Lopata Hall, Room 101
Low-dimensional Manifold Models for Image Registration and Bayesian Statistical Shape Analysis
Investigating clinical hypotheses of diseases and their potential therapeutic implications based on large medical image collections is an important research area in medical imaging. Medical images provide insights about anatomical changes caused by diseases without harmful side effects; hence is critical to disease diagnosis and treatment planning. Characterization and quantification of the anatomical changes poses computational and statistical challenges due to the high-dimensional and nonlinear nature of the data, as well as a vast number of unknown model parameters. In this talk, I will present efficient, robust, and reliable methods to address these problems. My approach entails developing a low-dimensional shape descriptor to represent anatomical changes in large-scale image data sets, and novel Bayesian machine learning methods for analyzing the intrinsic variability of high-dimensional manifold-valued data with automatic dimensionality reduction and parameter estimation. The potential practical applications of this work beyond medical imaging include machine learning, computer vision, and computer graphics.

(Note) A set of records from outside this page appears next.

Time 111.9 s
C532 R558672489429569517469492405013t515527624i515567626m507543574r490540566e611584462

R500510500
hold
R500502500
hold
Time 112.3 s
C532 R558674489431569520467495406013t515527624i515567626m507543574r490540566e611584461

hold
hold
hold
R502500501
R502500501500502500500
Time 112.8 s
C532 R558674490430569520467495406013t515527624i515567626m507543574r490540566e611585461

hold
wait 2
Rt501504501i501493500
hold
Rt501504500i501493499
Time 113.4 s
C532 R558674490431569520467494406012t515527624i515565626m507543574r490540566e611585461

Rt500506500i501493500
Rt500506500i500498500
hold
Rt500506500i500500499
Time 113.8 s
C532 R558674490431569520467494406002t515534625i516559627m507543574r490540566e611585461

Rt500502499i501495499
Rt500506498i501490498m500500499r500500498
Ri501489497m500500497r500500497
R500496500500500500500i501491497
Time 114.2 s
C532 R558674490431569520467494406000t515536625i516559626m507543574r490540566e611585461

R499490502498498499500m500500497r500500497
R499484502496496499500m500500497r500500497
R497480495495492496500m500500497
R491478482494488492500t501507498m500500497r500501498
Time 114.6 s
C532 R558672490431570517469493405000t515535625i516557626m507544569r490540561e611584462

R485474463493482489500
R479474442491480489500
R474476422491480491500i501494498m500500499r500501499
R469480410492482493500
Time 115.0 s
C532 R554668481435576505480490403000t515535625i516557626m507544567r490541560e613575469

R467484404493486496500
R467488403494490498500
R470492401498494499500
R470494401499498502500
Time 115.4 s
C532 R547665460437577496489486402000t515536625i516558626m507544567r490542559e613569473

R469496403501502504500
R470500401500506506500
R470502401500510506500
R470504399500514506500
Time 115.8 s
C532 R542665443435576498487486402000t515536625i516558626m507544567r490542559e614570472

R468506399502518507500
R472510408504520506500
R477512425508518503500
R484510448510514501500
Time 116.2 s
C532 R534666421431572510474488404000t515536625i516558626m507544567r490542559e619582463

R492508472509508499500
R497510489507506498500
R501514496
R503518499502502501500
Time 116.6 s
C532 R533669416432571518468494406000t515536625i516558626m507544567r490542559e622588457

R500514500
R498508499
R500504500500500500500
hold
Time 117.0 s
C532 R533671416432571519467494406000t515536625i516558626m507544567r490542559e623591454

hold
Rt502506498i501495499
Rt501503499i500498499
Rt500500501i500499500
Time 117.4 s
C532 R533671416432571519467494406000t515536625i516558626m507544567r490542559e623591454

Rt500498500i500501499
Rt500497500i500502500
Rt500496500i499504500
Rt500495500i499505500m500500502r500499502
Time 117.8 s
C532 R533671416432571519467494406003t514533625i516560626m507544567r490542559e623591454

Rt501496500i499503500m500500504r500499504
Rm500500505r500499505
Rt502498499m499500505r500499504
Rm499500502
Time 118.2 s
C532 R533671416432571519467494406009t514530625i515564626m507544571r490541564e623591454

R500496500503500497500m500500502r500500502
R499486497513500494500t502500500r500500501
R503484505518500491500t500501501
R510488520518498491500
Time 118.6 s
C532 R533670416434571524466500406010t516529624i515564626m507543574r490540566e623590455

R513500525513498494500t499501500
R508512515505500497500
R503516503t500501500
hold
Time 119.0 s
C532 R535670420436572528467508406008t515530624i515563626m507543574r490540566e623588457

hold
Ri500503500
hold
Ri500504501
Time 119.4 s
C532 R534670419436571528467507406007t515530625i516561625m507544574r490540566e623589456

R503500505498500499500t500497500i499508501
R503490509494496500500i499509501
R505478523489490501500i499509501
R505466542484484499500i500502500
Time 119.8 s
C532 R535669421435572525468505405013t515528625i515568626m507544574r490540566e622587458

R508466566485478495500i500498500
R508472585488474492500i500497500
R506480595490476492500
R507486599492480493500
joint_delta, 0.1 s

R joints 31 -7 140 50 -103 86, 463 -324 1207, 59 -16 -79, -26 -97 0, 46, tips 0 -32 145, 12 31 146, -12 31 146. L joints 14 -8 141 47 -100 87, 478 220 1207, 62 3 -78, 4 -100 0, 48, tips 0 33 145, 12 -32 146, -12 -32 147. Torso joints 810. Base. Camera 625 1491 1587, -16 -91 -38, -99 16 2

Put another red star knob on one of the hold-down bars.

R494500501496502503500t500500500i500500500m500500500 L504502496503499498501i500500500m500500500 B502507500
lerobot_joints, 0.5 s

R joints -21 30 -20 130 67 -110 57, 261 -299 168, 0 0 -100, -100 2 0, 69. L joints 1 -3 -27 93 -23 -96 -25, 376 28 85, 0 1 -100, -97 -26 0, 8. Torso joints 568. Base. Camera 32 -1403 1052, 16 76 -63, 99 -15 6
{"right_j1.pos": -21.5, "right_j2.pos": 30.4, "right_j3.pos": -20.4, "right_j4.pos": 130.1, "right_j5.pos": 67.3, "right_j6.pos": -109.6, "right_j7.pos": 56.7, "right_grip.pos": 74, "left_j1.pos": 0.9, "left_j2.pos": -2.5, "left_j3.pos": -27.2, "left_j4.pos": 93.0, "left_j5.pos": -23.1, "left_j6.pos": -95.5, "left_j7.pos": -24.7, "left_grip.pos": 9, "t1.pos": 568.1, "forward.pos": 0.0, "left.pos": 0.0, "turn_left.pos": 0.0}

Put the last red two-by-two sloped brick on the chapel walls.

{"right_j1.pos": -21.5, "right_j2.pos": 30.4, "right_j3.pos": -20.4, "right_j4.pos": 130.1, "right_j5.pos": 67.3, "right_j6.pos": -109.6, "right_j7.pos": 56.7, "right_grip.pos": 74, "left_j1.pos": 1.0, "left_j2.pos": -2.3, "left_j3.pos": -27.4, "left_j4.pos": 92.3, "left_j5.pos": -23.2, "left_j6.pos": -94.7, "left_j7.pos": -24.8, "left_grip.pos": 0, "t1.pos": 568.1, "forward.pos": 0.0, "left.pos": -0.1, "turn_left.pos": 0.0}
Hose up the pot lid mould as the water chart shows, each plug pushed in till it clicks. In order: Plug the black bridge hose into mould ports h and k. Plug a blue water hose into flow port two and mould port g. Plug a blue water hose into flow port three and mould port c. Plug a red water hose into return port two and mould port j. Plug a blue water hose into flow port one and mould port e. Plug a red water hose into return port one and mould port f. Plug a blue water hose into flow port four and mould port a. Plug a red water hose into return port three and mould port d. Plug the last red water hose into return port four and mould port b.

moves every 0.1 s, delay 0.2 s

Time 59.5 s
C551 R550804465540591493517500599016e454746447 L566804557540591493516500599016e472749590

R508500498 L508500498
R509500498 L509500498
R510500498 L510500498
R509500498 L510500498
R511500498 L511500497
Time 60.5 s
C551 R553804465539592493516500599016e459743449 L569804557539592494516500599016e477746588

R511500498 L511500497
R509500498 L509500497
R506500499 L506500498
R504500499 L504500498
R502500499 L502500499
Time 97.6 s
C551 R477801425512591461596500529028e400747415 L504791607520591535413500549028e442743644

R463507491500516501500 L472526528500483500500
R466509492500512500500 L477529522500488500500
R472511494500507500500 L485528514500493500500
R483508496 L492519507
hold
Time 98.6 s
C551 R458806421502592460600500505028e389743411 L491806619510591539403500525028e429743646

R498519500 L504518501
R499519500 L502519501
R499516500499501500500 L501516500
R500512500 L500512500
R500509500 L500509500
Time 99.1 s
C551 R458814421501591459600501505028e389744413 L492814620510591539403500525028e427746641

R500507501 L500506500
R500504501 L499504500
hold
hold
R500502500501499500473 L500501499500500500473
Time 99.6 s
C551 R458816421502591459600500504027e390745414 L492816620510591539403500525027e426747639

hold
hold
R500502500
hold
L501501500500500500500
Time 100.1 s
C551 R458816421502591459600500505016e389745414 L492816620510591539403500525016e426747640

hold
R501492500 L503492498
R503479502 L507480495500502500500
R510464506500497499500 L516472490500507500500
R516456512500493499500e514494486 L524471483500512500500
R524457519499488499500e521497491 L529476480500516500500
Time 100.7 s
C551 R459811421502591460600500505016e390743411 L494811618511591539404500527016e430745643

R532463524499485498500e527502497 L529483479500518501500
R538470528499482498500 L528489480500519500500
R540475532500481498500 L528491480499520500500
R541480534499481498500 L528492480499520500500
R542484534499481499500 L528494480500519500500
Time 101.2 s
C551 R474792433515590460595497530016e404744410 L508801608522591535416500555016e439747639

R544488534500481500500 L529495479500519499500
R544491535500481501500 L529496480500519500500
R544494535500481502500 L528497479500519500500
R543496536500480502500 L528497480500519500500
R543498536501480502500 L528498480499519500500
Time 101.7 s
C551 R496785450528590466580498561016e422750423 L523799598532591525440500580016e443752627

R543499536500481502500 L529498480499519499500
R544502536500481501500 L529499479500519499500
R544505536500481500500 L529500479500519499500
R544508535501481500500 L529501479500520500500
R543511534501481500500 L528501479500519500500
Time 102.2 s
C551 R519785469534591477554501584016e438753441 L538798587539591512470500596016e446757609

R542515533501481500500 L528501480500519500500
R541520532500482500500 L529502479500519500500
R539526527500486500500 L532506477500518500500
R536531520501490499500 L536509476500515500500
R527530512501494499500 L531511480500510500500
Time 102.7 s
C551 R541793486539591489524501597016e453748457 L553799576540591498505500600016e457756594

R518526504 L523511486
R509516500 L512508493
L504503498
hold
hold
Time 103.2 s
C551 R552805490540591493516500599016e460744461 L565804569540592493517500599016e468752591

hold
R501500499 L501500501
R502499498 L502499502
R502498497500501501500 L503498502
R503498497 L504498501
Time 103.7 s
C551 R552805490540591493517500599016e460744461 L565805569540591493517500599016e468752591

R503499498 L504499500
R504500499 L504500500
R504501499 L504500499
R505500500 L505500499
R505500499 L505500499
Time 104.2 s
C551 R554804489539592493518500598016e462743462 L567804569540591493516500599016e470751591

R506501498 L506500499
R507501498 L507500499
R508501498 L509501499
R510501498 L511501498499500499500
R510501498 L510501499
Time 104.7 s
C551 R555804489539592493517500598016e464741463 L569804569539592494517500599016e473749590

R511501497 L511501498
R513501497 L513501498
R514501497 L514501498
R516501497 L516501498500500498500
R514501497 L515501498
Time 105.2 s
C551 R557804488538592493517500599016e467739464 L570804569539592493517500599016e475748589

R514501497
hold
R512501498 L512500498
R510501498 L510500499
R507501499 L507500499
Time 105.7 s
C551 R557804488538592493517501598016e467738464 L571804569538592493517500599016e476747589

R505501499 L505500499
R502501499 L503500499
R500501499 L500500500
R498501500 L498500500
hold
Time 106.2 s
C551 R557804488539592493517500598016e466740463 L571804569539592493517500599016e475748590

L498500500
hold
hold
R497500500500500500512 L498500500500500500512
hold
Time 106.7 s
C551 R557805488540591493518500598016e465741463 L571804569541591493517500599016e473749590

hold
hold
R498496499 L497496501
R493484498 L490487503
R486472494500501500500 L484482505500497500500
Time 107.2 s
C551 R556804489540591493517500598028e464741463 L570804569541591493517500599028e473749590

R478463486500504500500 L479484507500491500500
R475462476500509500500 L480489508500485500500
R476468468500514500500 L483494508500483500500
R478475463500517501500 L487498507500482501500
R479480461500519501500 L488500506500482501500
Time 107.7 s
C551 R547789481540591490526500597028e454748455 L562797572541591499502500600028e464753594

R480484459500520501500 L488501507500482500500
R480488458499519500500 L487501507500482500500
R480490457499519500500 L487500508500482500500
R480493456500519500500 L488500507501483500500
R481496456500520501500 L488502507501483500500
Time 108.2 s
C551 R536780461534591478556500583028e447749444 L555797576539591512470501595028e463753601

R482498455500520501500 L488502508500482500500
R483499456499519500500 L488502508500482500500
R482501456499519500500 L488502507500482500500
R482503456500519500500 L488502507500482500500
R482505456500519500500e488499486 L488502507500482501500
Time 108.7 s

Miaomiao Zhang is an assistant professor in the Department of Computer Science and Engineering at Lehigh University. Her research work focuses on developing novel models at the intersection of statistics, mathematics, and computer engineering in the field of medical and biological imaging. Before joining Lehigh University, Miaomiao completed her Ph.D. degree in Computer Science at University of Utah. After that, she was a postdoctoral associate at Computer Science and Artificial Intelligence Laboratory, Massachusetts Institute of Technology. She received the MICCAI Young Scientist Award 2014 and was a runner-up for the same award at MICCAI 2016.